In 2011, I was in trouble yet again. By that point, I was an Assistant Store Manager. Sales and customer service scores for the district had been down. Our District Manager conducted a conference call which I took as representative for my store (my Store Manager was on vacation). During this call, the DM asked each of us to ensure that we had a “sales leader” (a manager who would stand up front and greet customers as they came in the door and direct them to employees for assistance) in place and that no non-customer related tasks were being performed during the high traffic hours of the day (11am-5pm or so). I told him my store would comply.
A couple of hours later, I was in the manager’s office and the only other manager in the building (another Assistant) was also in the back, in the receiving area. An employee called across the walkie talkie that “Matt” (not his real name) was asking to speak with me. Immediately realizing that this “Matt” was, in fact, my DM and not a customer or someone else with that name, I went out to the floor to receive my fate.
The conversation was, to put it mildly, chilly. No sales leader in place. Non-customer related tasks being performed by several associates. A pallet of chairs blocking an aisle of merchandise, making it inaccessible. I’m probably forgetting other infractions, but it wasn’t pretty.
I got another write-up out of that one. My DM told my Store Manager that he almost asked for my keys (i.e., fired me) on the spot.
Two years later, that same DM promoted me to Store Manager, so I guess he forgave me.

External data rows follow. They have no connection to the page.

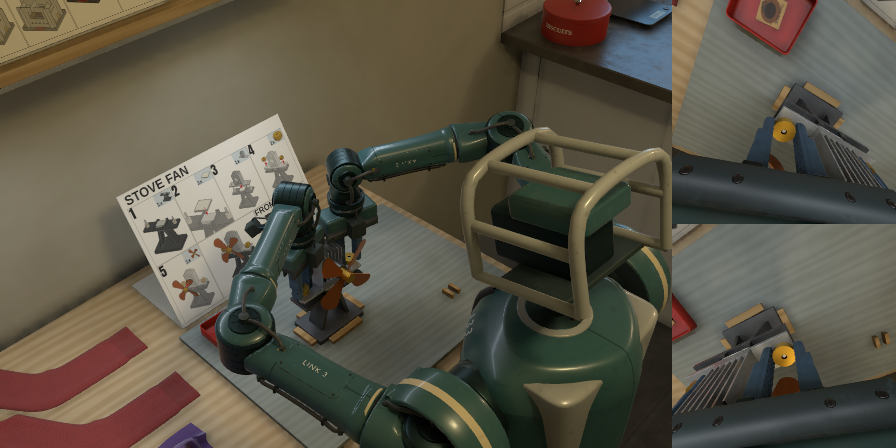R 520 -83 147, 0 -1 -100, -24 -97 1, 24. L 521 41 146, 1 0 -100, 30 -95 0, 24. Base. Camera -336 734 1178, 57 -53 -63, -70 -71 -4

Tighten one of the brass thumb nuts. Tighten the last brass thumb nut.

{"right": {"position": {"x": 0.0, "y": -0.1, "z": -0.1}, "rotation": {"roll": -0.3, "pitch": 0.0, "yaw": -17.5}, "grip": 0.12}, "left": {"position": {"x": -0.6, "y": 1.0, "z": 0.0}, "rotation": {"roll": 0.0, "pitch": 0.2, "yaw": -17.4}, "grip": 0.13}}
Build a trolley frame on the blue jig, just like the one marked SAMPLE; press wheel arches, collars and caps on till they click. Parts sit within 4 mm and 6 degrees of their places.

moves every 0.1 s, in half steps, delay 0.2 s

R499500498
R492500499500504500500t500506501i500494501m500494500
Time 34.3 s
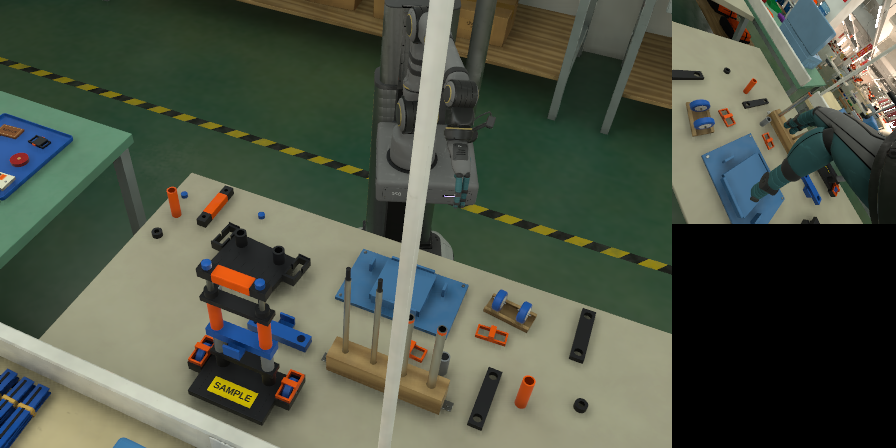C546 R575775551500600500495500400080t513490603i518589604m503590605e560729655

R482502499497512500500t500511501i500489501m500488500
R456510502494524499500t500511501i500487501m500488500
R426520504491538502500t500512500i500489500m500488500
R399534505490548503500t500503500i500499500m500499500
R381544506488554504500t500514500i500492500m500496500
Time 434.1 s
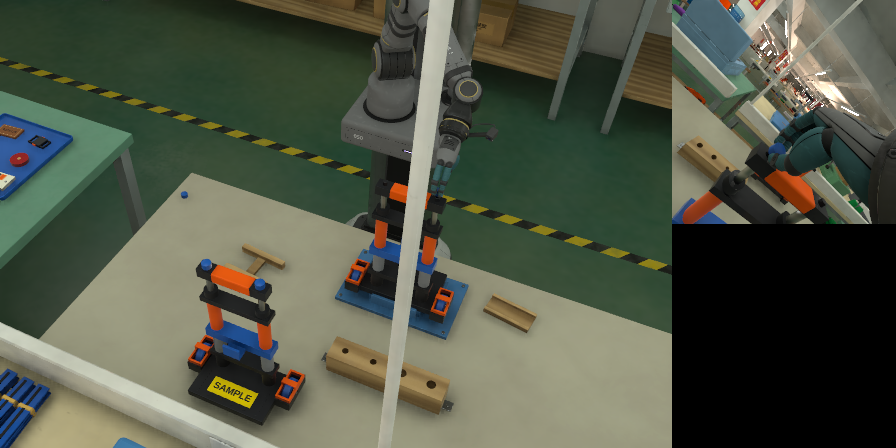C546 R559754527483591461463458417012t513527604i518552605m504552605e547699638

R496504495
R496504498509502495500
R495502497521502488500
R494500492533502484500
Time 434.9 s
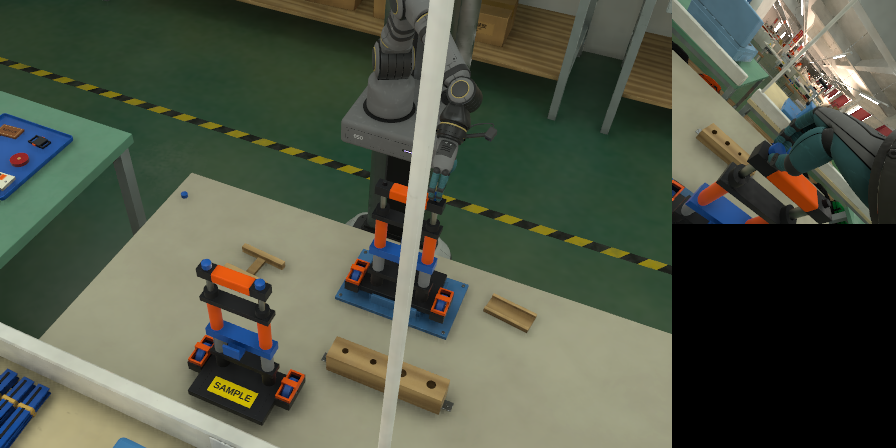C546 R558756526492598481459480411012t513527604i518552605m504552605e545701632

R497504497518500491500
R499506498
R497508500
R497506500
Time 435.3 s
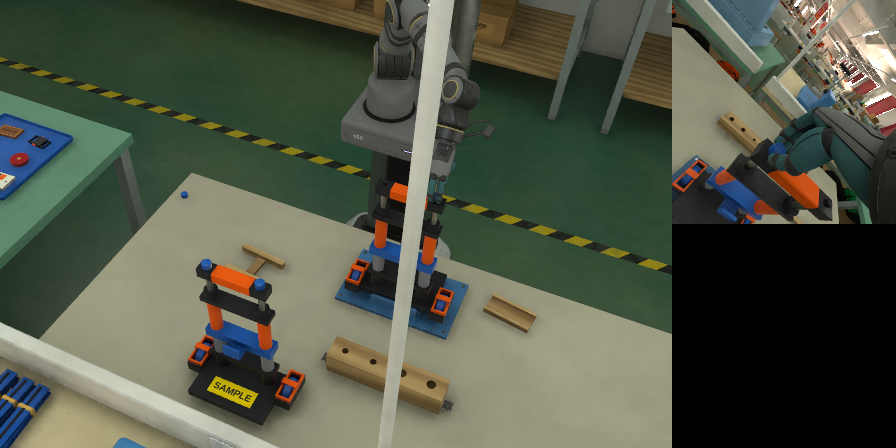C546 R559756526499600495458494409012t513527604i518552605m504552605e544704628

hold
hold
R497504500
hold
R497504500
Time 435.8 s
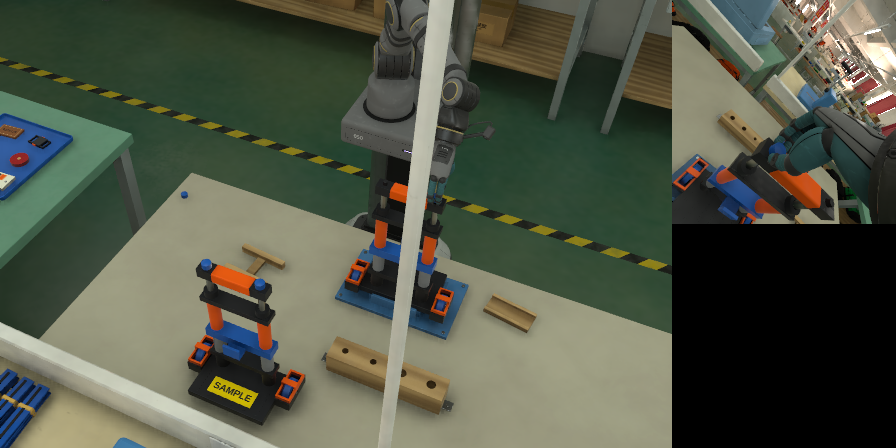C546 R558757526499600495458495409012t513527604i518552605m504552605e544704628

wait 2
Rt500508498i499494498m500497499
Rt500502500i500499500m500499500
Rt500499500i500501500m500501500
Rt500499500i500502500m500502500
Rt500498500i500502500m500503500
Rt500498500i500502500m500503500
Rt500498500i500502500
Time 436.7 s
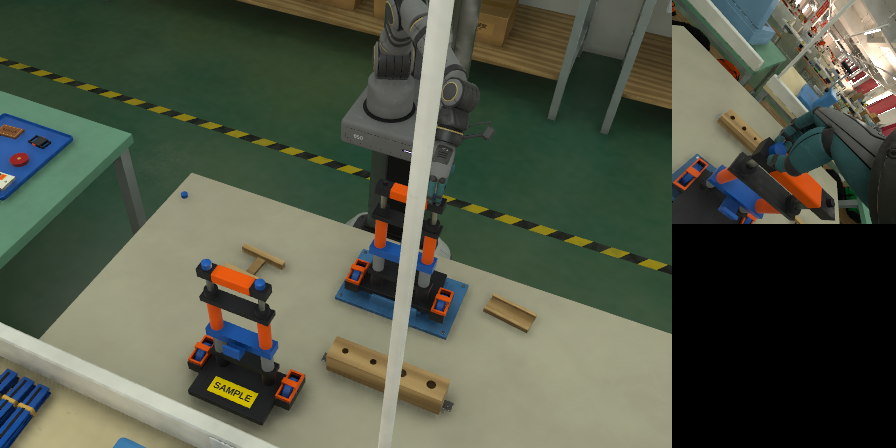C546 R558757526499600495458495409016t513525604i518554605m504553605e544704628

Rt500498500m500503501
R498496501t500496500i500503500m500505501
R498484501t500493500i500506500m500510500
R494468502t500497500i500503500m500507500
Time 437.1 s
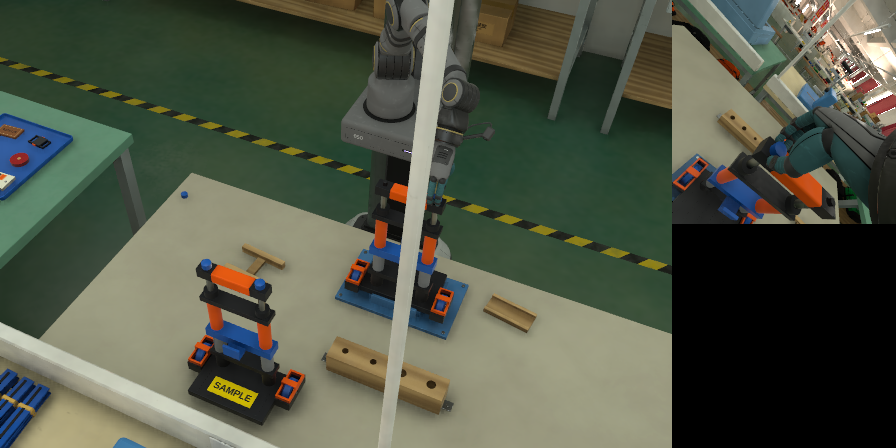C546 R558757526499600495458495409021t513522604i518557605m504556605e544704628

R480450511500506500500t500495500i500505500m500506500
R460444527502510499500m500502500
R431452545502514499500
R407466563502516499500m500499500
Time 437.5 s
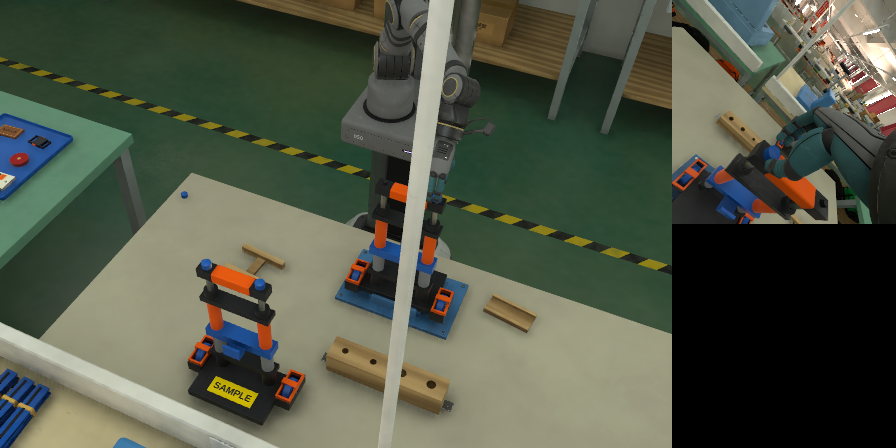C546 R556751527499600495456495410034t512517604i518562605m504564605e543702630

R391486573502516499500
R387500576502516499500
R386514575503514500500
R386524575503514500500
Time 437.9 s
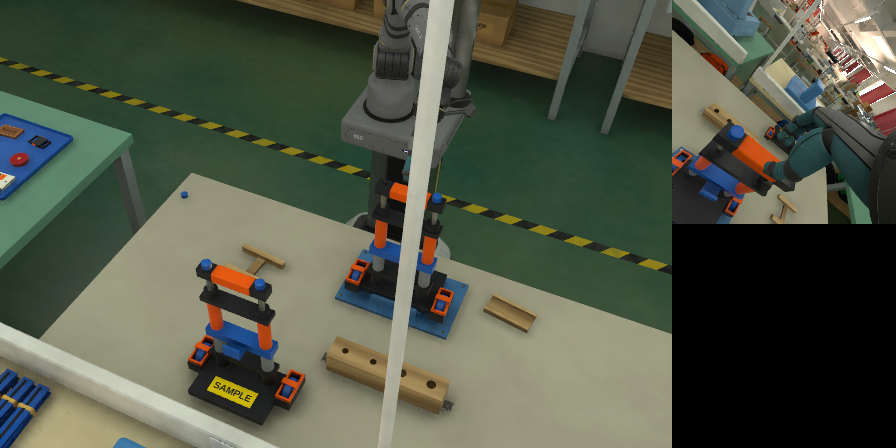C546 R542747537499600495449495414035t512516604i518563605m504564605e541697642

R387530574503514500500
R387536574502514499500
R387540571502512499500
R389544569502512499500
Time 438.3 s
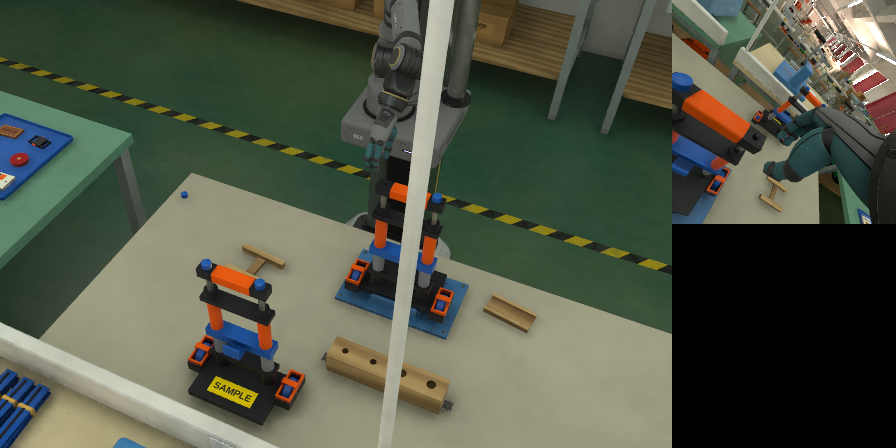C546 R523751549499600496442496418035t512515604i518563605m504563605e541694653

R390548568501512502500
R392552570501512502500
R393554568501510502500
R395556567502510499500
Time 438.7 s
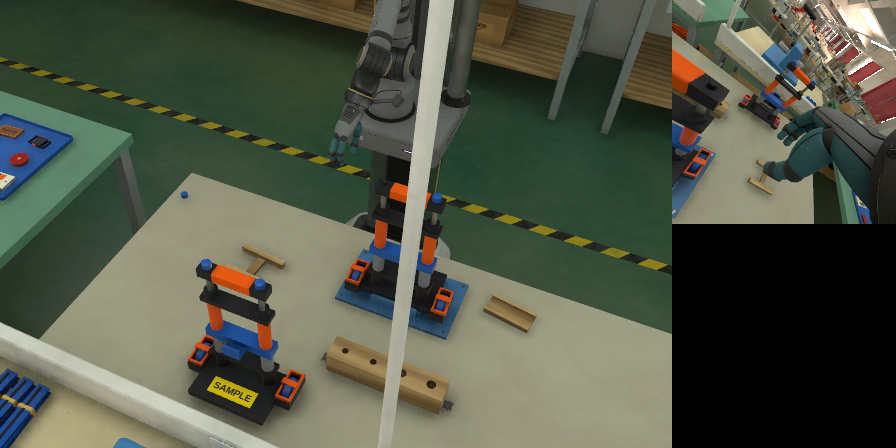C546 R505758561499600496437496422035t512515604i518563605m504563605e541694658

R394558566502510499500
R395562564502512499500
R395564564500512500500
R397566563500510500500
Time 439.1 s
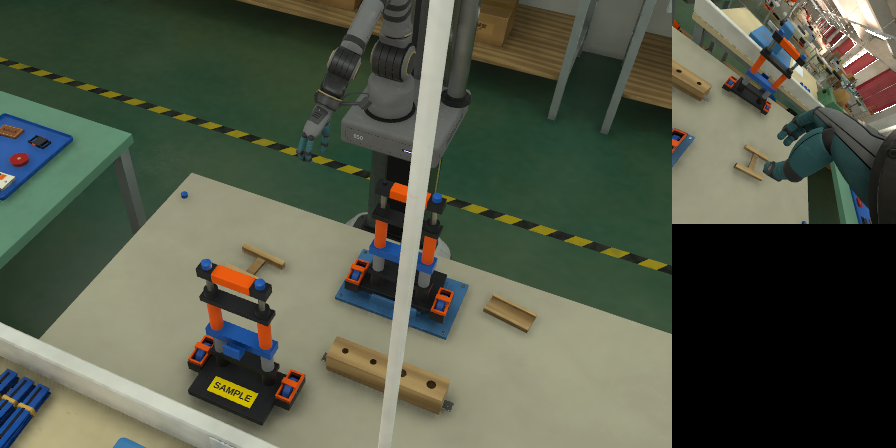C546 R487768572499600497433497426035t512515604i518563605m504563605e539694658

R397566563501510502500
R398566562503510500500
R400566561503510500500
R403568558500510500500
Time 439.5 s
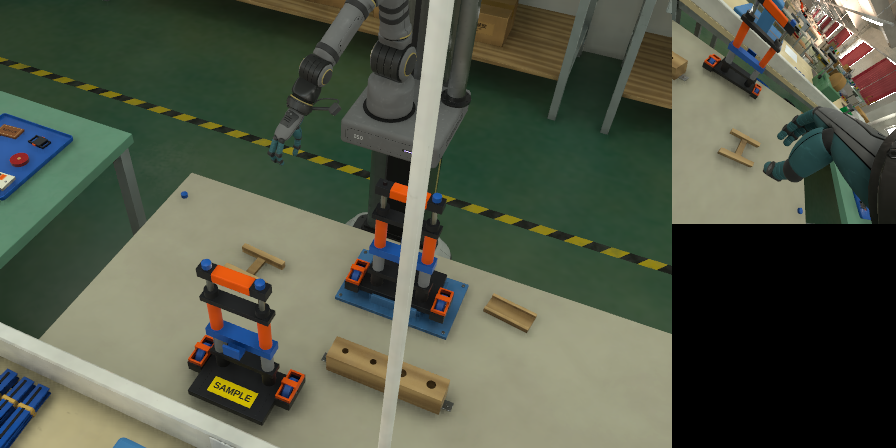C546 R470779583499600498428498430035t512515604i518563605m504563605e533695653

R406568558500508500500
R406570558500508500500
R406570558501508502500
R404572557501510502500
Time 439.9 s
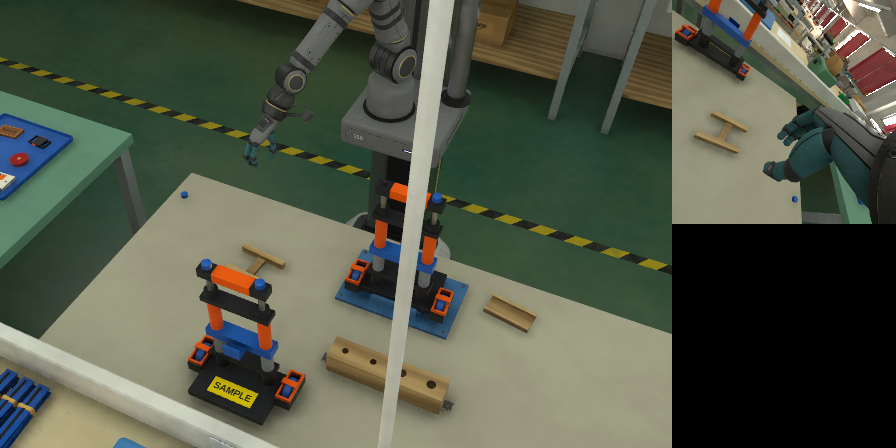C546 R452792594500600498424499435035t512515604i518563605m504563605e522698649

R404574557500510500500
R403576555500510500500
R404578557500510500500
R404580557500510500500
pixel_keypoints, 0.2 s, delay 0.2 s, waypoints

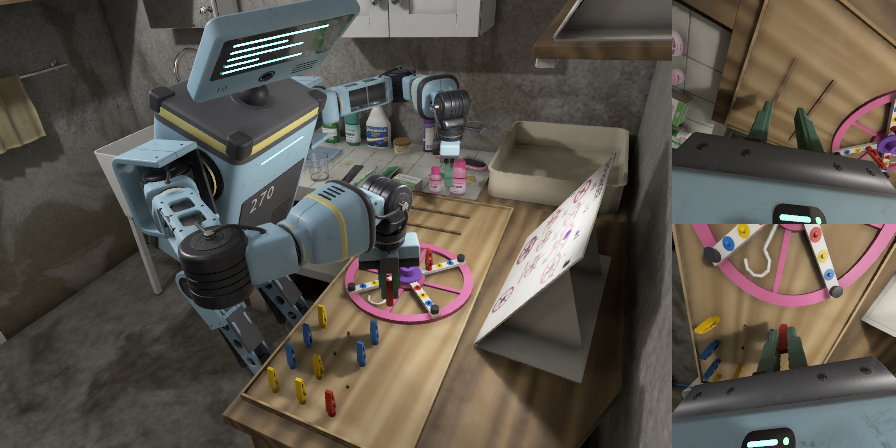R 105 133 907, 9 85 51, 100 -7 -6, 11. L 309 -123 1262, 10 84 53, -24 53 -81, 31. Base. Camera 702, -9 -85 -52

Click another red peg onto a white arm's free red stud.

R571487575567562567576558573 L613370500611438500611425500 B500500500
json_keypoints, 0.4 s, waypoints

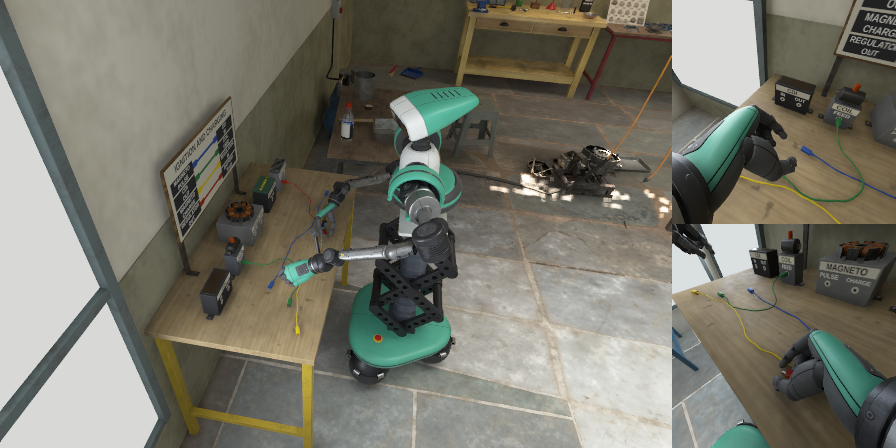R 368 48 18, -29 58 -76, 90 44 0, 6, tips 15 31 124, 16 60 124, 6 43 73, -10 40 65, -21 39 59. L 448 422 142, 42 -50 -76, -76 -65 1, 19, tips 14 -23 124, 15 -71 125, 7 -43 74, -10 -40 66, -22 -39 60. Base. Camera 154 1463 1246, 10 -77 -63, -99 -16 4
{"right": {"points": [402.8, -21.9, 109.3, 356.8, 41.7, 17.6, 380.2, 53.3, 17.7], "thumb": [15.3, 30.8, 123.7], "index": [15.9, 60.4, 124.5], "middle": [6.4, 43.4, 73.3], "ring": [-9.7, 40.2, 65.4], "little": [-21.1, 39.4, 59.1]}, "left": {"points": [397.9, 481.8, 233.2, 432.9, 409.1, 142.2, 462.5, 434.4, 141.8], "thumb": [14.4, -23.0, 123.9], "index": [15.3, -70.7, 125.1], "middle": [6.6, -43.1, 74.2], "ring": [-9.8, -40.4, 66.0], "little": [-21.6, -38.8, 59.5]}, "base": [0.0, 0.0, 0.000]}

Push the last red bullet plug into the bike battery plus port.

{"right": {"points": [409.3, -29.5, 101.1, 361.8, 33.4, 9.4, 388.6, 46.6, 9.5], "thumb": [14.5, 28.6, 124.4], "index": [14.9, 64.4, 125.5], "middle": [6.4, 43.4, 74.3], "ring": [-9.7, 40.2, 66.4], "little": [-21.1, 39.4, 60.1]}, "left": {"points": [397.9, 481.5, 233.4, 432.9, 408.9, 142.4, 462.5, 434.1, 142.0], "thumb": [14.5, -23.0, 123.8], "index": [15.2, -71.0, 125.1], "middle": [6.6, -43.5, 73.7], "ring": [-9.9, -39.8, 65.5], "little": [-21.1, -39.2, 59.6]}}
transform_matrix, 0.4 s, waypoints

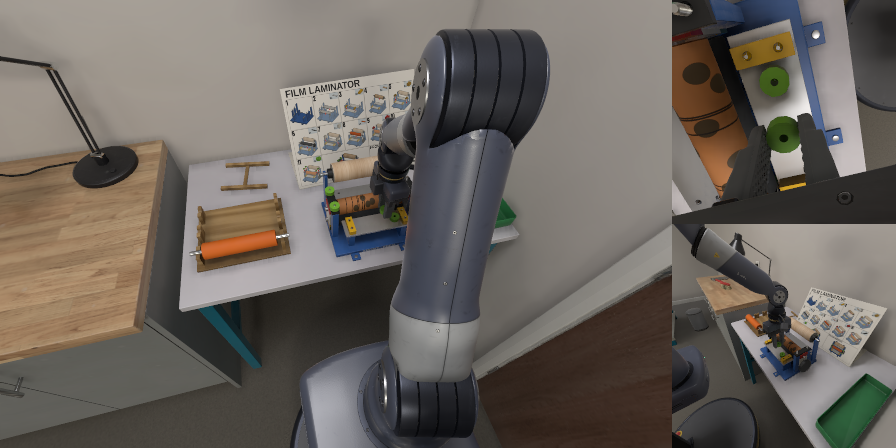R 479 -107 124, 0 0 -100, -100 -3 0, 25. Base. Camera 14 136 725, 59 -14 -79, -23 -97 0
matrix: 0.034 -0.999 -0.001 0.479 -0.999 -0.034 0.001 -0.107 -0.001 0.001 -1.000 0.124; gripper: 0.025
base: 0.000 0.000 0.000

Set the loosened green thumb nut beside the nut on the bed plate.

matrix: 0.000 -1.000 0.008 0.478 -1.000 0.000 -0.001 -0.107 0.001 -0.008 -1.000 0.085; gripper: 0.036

In January 1999, I’d almost been fired within two weeks for attendance. In January 2019, I celebrated 20 years with the company and had been a Store Manager for nearly the last six.
In August 2019, however, my luck had run out. After being on an “action plan” for a few months due to ever-shrinking sales performance, I was finally fired.
I had failed. It took me twenty years to do so, but I finally did it.
This is the story of what I learned along the way.